Core Concepts
The approximate stabilizer rank of the magic state |T⟩⊗n is Ω(n^2) up to polylogarithmic factors, providing a nearly quadratic lower bound.
Abstract
The paper studies lower bounds on the approximate stabilizer rank of quantum states, which is an important quantity in the classical simulation of quantum circuits.
Key highlights:
The authors prove a nearly quadratic lower bound Ω(n^2/polylog(n)) on the approximate stabilizer rank of the magic state |T⟩⊗n, improving upon the previous best lower bound of Ω(√n).
The proof technique involves a three-step approach:
a. Showing a strong concentration bound on the approximate rank of random quantum states.
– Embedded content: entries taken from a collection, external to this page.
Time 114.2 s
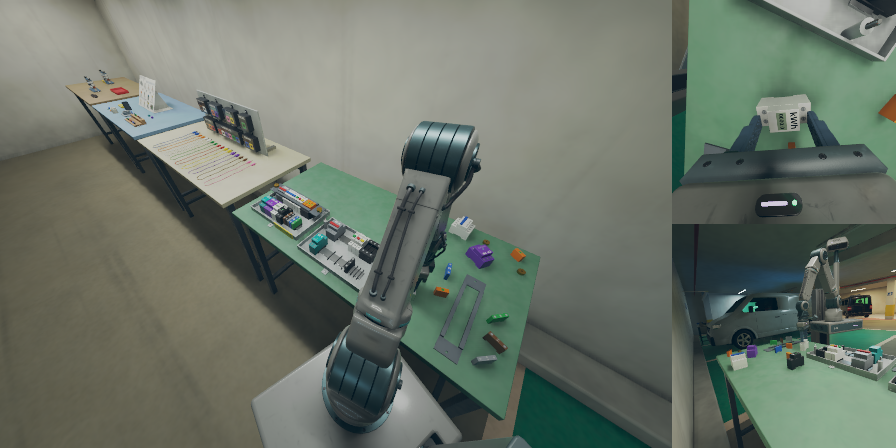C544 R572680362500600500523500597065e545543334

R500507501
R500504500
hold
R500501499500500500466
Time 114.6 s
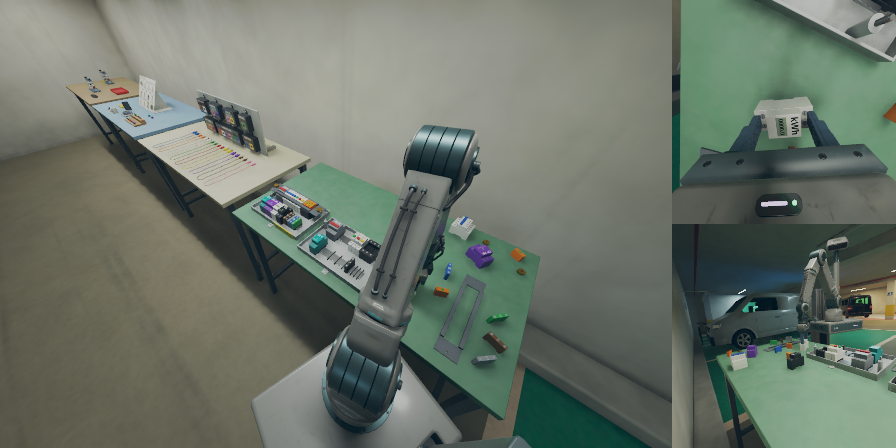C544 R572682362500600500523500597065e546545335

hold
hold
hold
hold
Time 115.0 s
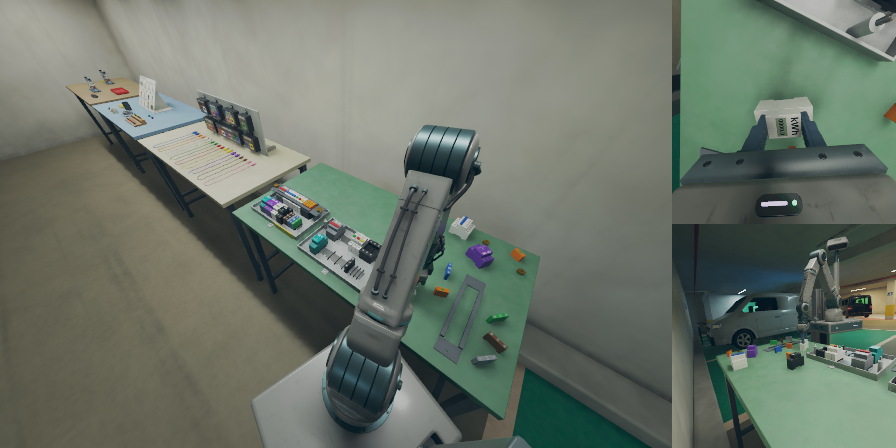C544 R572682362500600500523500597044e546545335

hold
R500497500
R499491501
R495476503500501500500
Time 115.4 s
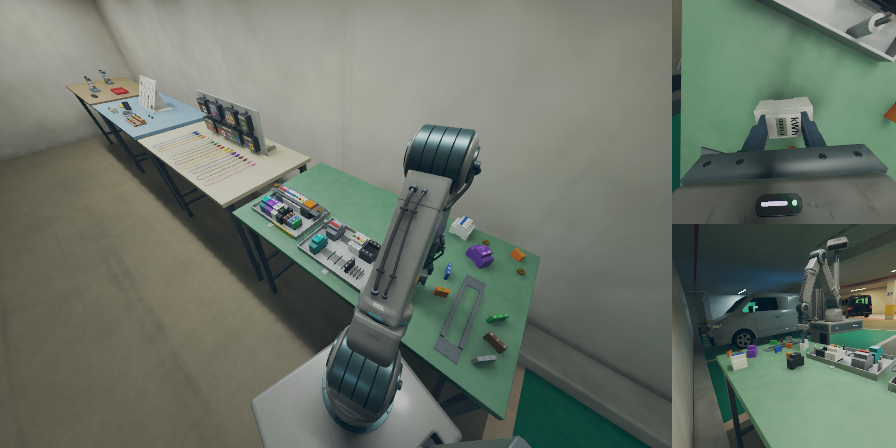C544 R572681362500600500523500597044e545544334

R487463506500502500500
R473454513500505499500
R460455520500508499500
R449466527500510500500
b. Demonstrating that the magic state |T⟩⊗n can be used to sample from the Haar measure on quantum states using a small number of adaptive measurements.
c. Analyzing how the adaptive measurements do not increase the approximate rank of the |T⟩ state.
As a corollary, the authors show that there exist polynomial-time computable functions that require a super-linear number of terms in any decomposition into exponentials of quadratic forms over F2.
The authors also discuss conditional lower bounds on the approximate rank, showing that if the approximate rank is polynomial, it would imply the collapse of the polynomial hierarchy under plausible complexity-theoretic assumptions.
Stats
The paper does not contain any explicit numerical data or statistics. The main results are theoretical lower bounds on the approximate stabilizer rank of quantum states.